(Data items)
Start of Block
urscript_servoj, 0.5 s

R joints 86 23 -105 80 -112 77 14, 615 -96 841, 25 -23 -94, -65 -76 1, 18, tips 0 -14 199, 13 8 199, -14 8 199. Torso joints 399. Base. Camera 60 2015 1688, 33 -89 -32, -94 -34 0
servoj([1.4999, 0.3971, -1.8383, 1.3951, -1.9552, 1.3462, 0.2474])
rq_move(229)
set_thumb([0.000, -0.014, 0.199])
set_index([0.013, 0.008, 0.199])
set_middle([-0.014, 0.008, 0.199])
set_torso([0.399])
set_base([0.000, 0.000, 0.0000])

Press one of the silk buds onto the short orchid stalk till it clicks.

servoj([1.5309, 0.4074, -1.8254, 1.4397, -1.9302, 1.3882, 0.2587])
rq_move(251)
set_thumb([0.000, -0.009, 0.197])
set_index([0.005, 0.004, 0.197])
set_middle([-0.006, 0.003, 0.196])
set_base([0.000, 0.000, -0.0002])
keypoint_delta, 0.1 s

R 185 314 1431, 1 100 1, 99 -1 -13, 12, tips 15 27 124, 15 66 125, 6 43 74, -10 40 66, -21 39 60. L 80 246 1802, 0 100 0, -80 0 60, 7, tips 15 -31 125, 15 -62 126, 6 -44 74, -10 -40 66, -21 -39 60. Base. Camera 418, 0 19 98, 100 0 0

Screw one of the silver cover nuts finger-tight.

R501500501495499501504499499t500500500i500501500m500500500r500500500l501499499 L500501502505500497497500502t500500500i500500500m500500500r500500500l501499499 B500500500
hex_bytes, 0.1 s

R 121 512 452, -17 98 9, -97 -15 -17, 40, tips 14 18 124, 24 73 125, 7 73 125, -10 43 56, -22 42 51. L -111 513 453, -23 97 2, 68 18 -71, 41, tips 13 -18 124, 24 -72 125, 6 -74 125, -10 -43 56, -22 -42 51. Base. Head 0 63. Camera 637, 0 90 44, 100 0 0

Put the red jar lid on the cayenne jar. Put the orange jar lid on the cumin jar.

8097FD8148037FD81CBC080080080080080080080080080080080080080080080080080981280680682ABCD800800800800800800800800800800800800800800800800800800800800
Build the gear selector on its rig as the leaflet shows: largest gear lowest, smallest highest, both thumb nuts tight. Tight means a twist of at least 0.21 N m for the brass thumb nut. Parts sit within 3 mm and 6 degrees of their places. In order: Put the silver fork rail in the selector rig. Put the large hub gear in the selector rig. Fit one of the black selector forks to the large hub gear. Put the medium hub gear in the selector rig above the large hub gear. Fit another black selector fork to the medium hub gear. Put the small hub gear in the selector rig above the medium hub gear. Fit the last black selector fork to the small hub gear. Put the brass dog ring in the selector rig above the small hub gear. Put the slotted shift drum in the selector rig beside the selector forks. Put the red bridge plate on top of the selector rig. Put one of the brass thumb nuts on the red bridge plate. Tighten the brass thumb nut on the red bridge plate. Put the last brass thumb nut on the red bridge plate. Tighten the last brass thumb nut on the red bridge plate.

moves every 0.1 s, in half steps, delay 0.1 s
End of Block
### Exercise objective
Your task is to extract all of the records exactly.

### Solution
urscript_servoj, 0.5 s

R joints 86 23 -105 80 -112 77 14, 615 -96 841, 25 -23 -94, -65 -76 1, 18, tips 0 -14 199, 13 8 199, -14 8 199. Torso joints 399. Base. Camera 60 2015 1688, 33 -89 -32, -94 -34 0
servoj([1.4999, 0.3971, -1.8383, 1.3951, -1.9552, 1.3462, 0.2474])
rq_move(229)
set_thumb([0.000, -0.014, 0.199])
set_index([0.013, 0.008, 0.199])
set_middle([-0.014, 0.008, 0.199])
set_torso([0.399])
set_base([0.000, 0.000, 0.0000])

Press one of the silk buds onto the short orchid stalk till it clicks.

servoj([1.5309, 0.4074, -1.8254, 1.4397, -1.9302, 1.3882, 0.2587])
rq_move(251)
set_thumb([0.000, -0.009, 0.197])
set_index([0.005, 0.004, 0.197])
set_middle([-0.006, 0.003, 0.196])
set_base([0.000, 0.000, -0.0002])
keypoint_delta, 0.1 s

R 185 314 1431, 1 100 1, 99 -1 -13, 12, tips 15 27 124, 15 66 125, 6 43 74, -10 40 66, -21 39 60. L 80 246 1802, 0 100 0, -80 0 60, 7, tips 15 -31 125, 15 -62 126, 6 -44 74, -10 -40 66, -21 -39 60. Base. Camera 418, 0 19 98, 100 0 0

Screw one of the silver cover nuts finger-tight.

R501500501495499501504499499t500500500i500501500m500500500r500500500l501499499 L500501502505500497497500502t500500500i500500500m500500500r500500500l501499499 B500500500
hex_bytes, 0.1 s

R 121 512 452, -17 98 9, -97 -15 -17, 40, tips 14 18 124, 24 73 125, 7 73 125, -10 43 56, -22 42 51. L -111 513 453, -23 97 2, 68 18 -71, 41, tips 13 -18 124, 24 -72 125, 6 -74 125, -10 -43 56, -22 -42 51. Base. Head 0 63. Camera 637, 0 90 44, 100 0 0

Put the red jar lid on the cayenne jar. Put the orange jar lid on the cumin jar.

8097FD8148037FD81CBC080080080080080080080080080080080080080080080080080981280680682ABCD800800800800800800800800800800800800800800800800800800800800
Build the gear selector on its rig as the leaflet shows: largest gear lowest, smallest highest, both thumb nuts tight. Tight means a twist of at least 0.21 N m for the brass thumb nut. Parts sit within 3 mm and 6 degrees of their places. In order: Put the silver fork rail in the selector rig. Put the large hub gear in the selector rig. Fit one of the black selector forks to the large hub gear. Put the medium hub gear in the selector rig above the large hub gear. Fit another black selector fork to the medium hub gear. Put the small hub gear in the selector rig above the medium hub gear. Fit the last black selector fork to the small hub gear. Put the brass dog ring in the selector rig above the small hub gear. Put the slotted shift drum in the selector rig beside the selector forks. Put the red bridge plate on top of the selector rig. Put one of the brass thumb nuts on the red bridge plate. Tighten the brass thumb nut on the red bridge plate. Put the last brass thumb nut on the red bridge plate. Tighten the last brass thumb nut on the red bridge plate.

moves every 0.1 s, in half steps, delay 0.1 s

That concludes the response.